Use of this site constitutes acceptance of our User Agreement and Privacy Policy.
Thank you Juke, it worked well!
Thank you for sharing this interesting tool, rather set of tools. However, this tool seems to have huge requirements. For eg. on ubuntu, requirements need around 894 MB hdd space. May be developers dumb it down to manageable requirements.
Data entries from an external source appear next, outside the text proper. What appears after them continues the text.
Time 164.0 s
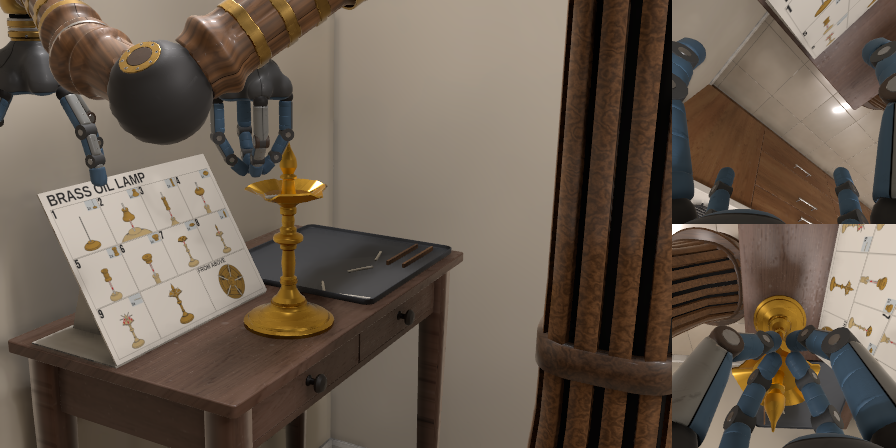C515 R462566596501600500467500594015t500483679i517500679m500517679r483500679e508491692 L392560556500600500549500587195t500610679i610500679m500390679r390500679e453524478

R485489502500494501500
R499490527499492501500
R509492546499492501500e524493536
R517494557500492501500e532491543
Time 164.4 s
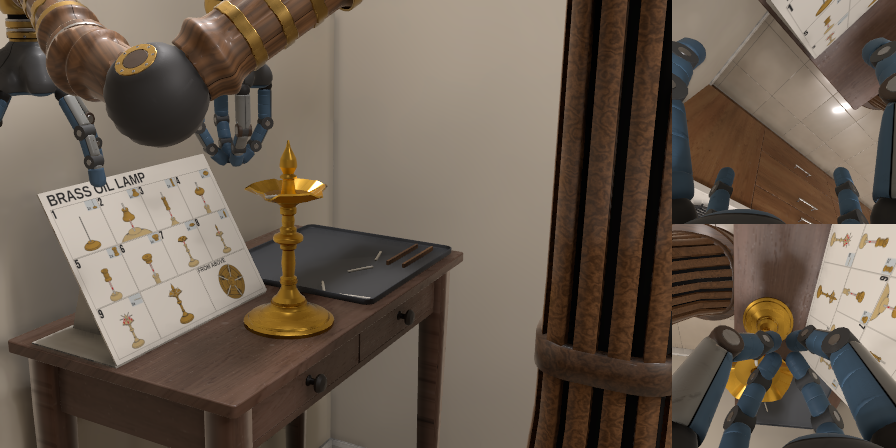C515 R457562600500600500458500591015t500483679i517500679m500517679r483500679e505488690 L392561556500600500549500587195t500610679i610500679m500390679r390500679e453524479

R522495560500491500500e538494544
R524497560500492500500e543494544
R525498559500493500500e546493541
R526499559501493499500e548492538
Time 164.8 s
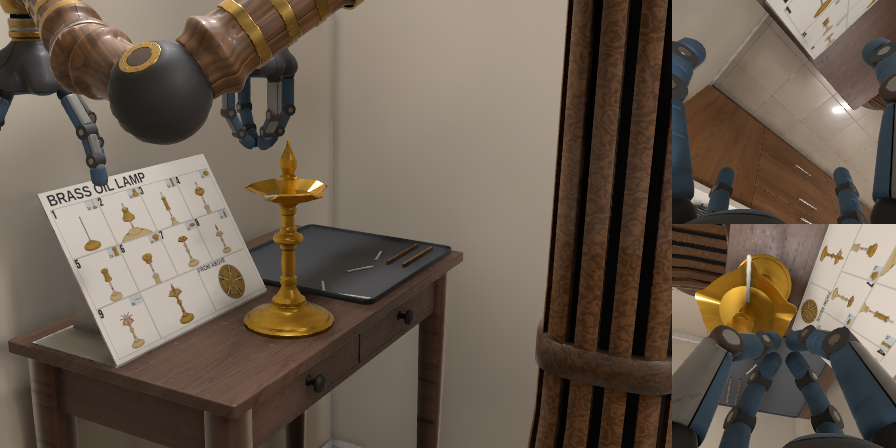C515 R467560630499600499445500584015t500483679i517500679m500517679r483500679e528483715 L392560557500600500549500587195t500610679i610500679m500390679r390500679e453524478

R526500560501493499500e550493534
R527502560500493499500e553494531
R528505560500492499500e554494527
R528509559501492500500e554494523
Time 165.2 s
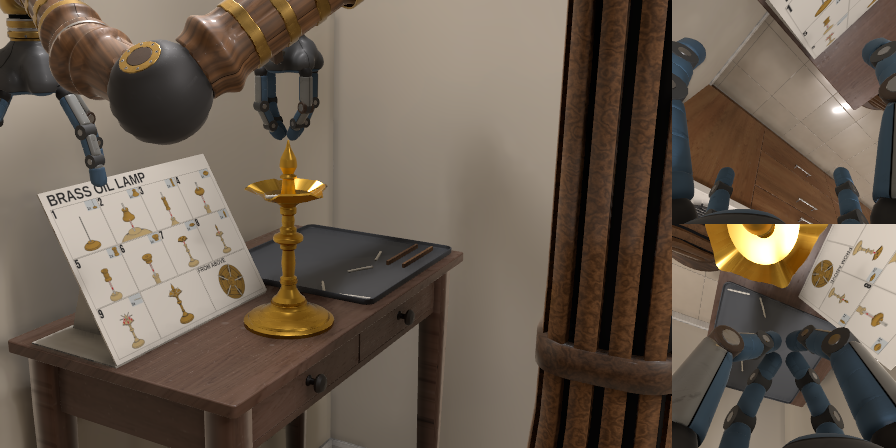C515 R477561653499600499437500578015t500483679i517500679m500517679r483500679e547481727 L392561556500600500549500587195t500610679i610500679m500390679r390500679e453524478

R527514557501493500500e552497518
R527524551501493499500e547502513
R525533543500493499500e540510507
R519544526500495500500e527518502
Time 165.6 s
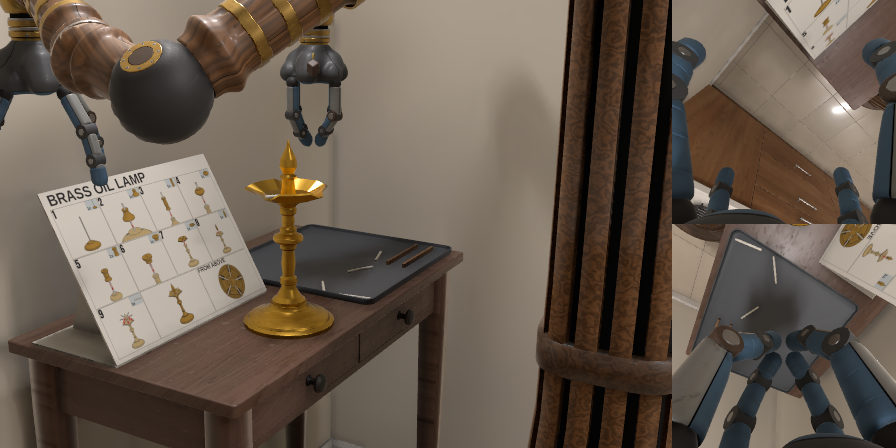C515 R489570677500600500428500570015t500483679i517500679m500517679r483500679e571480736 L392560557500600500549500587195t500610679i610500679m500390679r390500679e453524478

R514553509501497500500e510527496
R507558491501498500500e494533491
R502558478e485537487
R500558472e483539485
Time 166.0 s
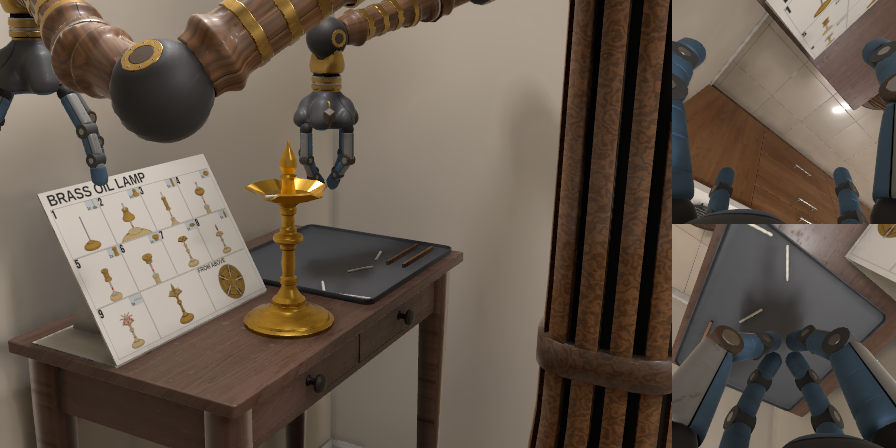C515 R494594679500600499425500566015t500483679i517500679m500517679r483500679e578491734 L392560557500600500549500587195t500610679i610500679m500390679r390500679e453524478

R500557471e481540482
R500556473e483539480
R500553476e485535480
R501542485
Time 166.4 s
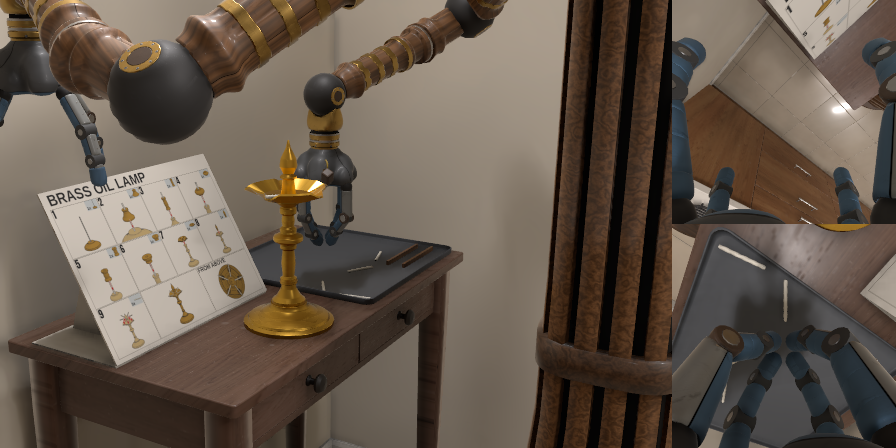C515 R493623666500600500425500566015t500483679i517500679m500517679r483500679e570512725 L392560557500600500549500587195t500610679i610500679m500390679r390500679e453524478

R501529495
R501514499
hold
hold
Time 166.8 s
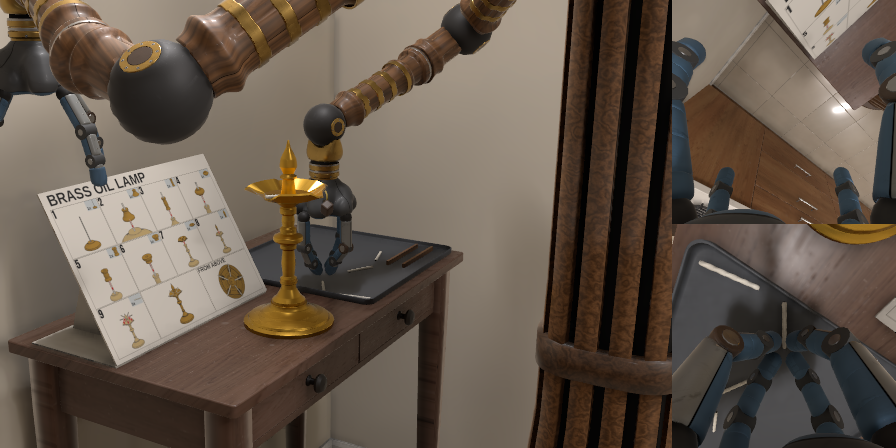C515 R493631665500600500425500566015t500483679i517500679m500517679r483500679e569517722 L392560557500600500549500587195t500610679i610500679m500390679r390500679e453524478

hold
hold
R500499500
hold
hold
Mamba fails to install this tool.
Did you try in a fresh environment? You can skip R if you wish to save some space. It is used just to perform some plots. Installing R-base with conda is 550Mb on OSX, AGAT use R as dependencies and is in total 955 MB on OSX.